Population multiple regression model

\[Y = \beta_0 + \beta_1 X_1 + \beta_2 X_2+ \ldots + \beta_k X_k + \epsilon\]

or on the individual (observation) level:

\[y_i = \beta_0 + \beta_1 x_{i1} + \beta_2 x_{i2}+ \ldots + \beta_k x_{ik} + \epsilon_i,\ \ \text{for}\ i = 1, 2, \ldots, n\]

Observable sample data

\(Y\) is our dependent variable
- Aka outcome or response variable
\(X_1, X_2, \ldots, X_k\) are our \(k\) independent variables
- Aka predictors or covariates

Unobservable population parameters

\(\beta_0, \beta_1, \beta_2, \ldots, \beta_k\) are unknown population parameters
- From our sample, we find the population parameter estimates: \(\widehat{\beta}_0, \widehat{\beta}_1, \widehat{\beta}_2, \ldots, \widehat{\beta}_k\)
\(\epsilon\) is the random error
- And is still normally distributed
- \(\epsilon \sim N(0, \sigma^2)\) where \(\sigma^2\) is the population parameter of the variance

Going back to our life expectancy example

Let’s say many other variables were measured for each country, including food supply
- Food Supply (kilocalories per person per day, kc PPD): the average kilocalories consumed by a person each day.
In SLR, we only had one predictor and one outcome in the model:
- Outcome: Life expectancy = the average number of years a newborn child would live if current mortality patterns were to stay the same.
- Predictor: Adult literacy rate(predictor) is the percentage of people ages 15 and above who can, with understanding, read and write a short, simple statement on their everyday life.

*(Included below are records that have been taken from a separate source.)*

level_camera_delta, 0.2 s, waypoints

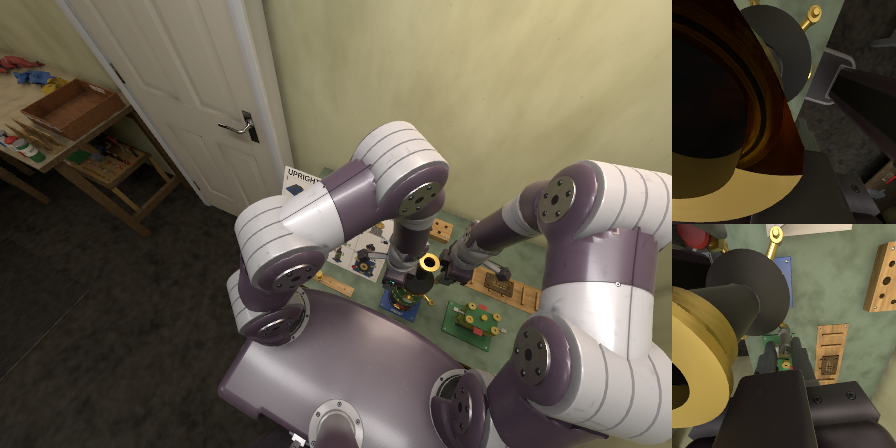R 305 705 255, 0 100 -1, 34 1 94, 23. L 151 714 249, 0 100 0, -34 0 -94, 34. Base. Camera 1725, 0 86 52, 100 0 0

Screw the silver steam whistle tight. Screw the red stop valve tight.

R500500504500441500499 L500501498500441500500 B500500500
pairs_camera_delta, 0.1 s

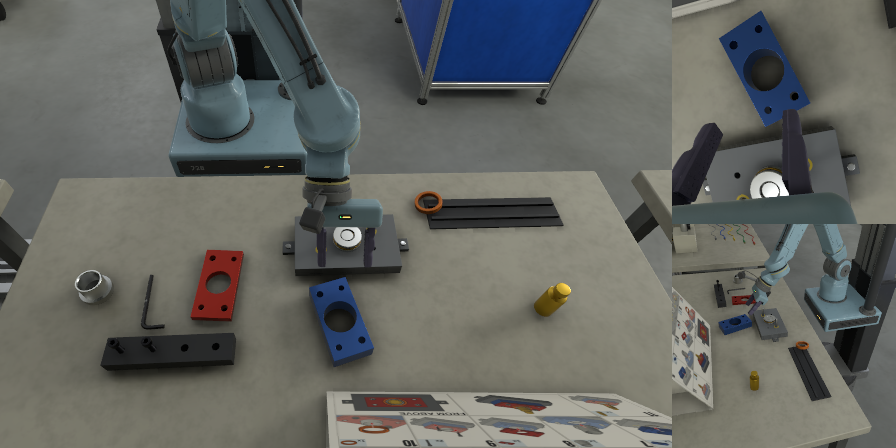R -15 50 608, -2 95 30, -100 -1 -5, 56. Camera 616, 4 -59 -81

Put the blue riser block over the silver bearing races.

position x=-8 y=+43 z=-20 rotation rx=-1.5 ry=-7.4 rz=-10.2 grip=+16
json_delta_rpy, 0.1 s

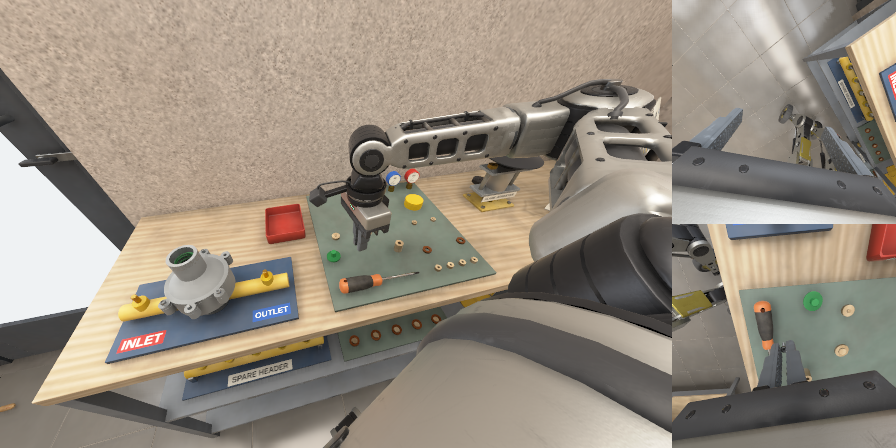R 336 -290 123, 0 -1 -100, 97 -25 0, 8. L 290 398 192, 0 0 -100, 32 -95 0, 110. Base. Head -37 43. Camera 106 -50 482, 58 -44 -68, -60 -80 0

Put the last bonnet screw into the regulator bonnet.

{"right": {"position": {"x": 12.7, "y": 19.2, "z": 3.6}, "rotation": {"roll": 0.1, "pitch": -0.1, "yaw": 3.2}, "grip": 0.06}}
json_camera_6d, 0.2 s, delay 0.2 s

Do we think adult female literacy rate is going to explain a lot of the variance of life expectancy between countries?

Loading the data

# Load the data - update code if the file is not in the same location
# on your computer
gapm <- read_excel("data/Gapminder_vars_2011.xlsx", 
                   na = "NA")  # important!!!! 

gapm_sub <- gapm %>% 
  drop_na(LifeExpectancyYrs, FemaleLiteracyRate, FoodSupplykcPPD)
  # above drops rows with NAs in any of the three variables

glimpse(gapm_sub)

Rows: 72
Columns: 18
$ country                            <chr> "Afghanistan", "Albania", "Angola",…
$ CO2emissions                       <dbl> 0.4120, 1.7900, 1.2500, 5.3600, 4.6…
$ ElectricityUsePP                   <dbl> NA, 2210, 207, NA, 2900, 1810, 258,…
$ FoodSupplykcPPD                    <dbl> 2110, 3130, 2410, 2370, 3160, 2790,…
$ IncomePP                           <dbl> 1660, 10200, 5910, 18600, 19600, 70…
$ LifeExpectancyYrs                  <dbl> 56.7, 76.7, 60.9, 76.9, 76.0, 73.8,…
$ FemaleLiteracyRate                 <dbl> 13.0, 95.7, 58.6, 99.4, 97.9, 99.5,…
$ population                         <dbl> 2.97e+07, 2.93e+06, 2.42e+07, 9.57e…
$ WaterSourcePrct                    <dbl> 52.6, 88.1, 40.3, 97.0, 99.5, 97.8,…
$ geo                                <chr> "afg", "alb", "ago", "atg", "arg", …
$ four_regions                       <chr> "asia", "europe", "africa", "americ…
$ eight_regions                      <chr> "asia_west", "europe_east", "africa…
$ six_regions                        <chr> "south_asia", "europe_central_asia"…
$ members_oecd_g77                   <chr> "g77", "others", "g77", "g77", "g77…
$ Latitude                           <dbl> 33.00000, 41.00000, -12.50000, 17.0…
$ Longitude                          <dbl> 66.00000, 20.00000, 18.50000, -61.8…
$ `World bank region`                <chr> "South Asia", "Europe & Central Asi…
$ `World bank, 4 income groups 2017` <chr> "Low income", "Upper middle income"…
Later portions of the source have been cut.